Homeless man, 29, accused of stabbing prayer leader in neck had been attending Regent’s Park mosque for ‘a number of years’ before attack, court hears
- Daniel Horton, 29, knew prayer caller Raafat Maglad, 70, a court has heard
- Bearded defendant spoke only to confirm his name and age in court today
- He has been accused of grievous bodily harm and possession of a bladed article
The homeless man accused of stabbing a prayer leader in the neck at Regent’s Park mosque had been attending the place of worship for ‘a number of years’ before the attack, a court has heard.
Daniel Horton, 29, of no fixed address, spoke only to confirm his British nationality, name and date of birth when he appeared at Westminster Magistrates’ court today.
The bearded defendant wore a grey tracksuit and kept his head bowed throughout proceedings.
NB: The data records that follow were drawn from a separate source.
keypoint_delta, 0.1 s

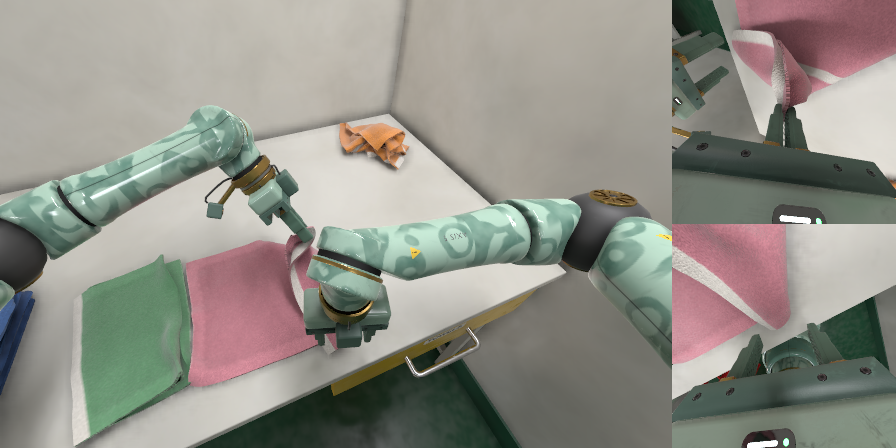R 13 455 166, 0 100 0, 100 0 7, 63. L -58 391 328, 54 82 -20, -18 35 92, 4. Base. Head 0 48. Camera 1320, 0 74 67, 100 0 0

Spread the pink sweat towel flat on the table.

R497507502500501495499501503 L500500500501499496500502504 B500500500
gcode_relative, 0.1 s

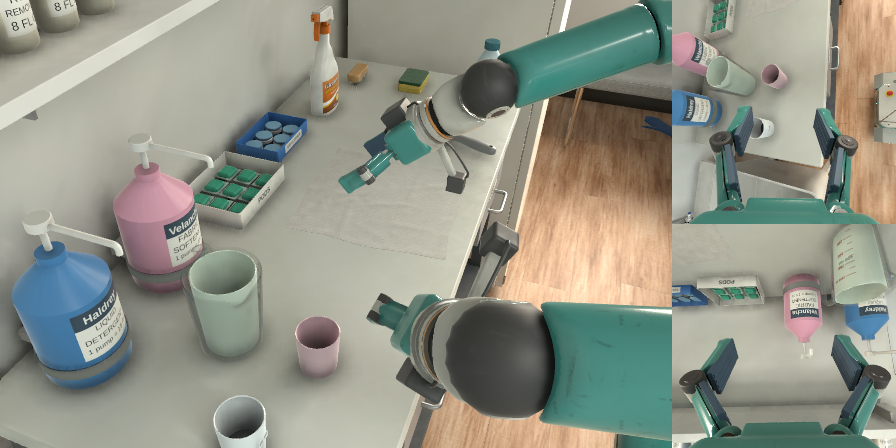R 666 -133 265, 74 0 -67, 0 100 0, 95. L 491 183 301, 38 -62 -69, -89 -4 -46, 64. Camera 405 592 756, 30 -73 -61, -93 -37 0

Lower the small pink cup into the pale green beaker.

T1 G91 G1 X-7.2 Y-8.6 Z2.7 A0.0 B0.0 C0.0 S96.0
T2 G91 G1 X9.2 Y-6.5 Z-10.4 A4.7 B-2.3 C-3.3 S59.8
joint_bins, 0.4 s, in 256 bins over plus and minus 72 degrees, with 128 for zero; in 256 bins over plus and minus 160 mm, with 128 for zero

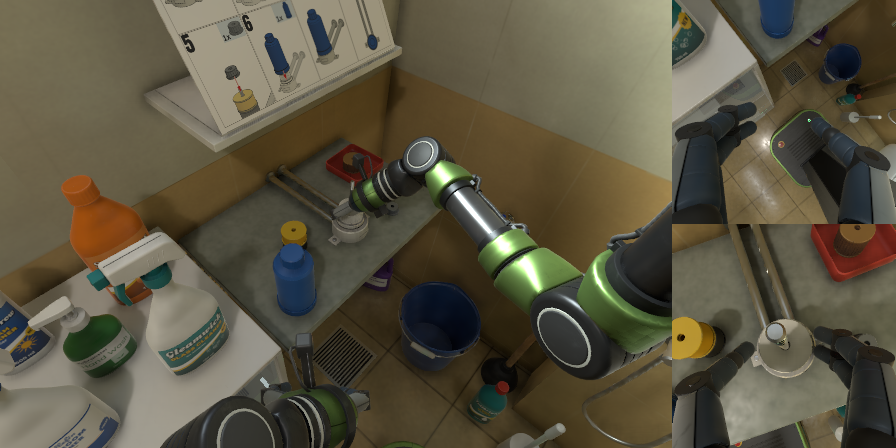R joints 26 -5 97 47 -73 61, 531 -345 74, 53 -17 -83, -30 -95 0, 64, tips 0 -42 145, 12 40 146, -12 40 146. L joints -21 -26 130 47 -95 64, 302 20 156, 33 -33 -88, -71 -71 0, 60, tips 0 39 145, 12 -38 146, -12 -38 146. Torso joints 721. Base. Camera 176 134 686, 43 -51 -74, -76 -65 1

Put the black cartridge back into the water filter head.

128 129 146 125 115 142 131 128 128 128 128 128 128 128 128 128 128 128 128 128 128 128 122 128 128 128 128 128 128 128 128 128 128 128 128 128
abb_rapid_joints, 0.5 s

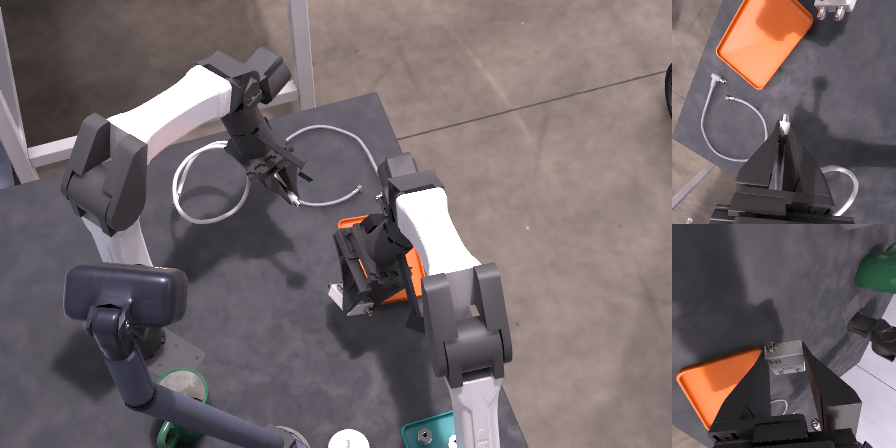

He has been accused of grievous bodily harm and possession of a bladed article.
Raafat Maglad, 70, returned to London Central Mosque today less than 24 hours after the incident.
Daniel Horton, 29, was charged with GBH and possession of a bladed article on Friday after he allegedly stabbed Raafat Maglad, 70, at London Central Mosque
Mr Maglad, who leads the call to prayer, returned to the mosque less than 24 hours later
Mr Maglad, known as the muezzin – the person who makes the call to prayer – returned to the mosque for Friday prayers, less than 24 hours after the incident.
Prosecutor Tanyia Dogra said the victim had suffered a 1.5cm wound to his neck.
She told the court the victim and defendant were known to each other because Horton had been attending the mosque for a number of years.
Horton, who the court heard had been sleeping rough since last year, was remanded in custody by District Judge Nina Tempia to appear at Southwark Crown Court on March 20.
A man points to a knife on the floor following the incident at the Regent’s Park Mosque
On Thursday afternoon police were called to The London Central mosque near Regent’s Park and found that worshippers had pinned the suspect to the ground.
The Metropolitan Police arrived minutes later to the mosque shortly after 3pm, and arrested the attacker on suspicion of attempted murder.
Mr Maqlad was flanked by security at the mosque yesterday, saying: ‘I forgive him. I feel no hatred for him, he’s a human being and what happened to me is my fate.
‘However the law must be implemented. All I can remember is someone approaching me from behind and then feeling great pain in my neck.
‘He did not say anything to me. It was a really deep cut. I rushed myself out of the room and someone rushed me to hospital.
‘I’m still in pain but I wanted to come here today and pray. I felt it was important to do that but now I’m returning to hospital. I don’t know the man. I have seen him in the mosque before but I don’t know much about him.’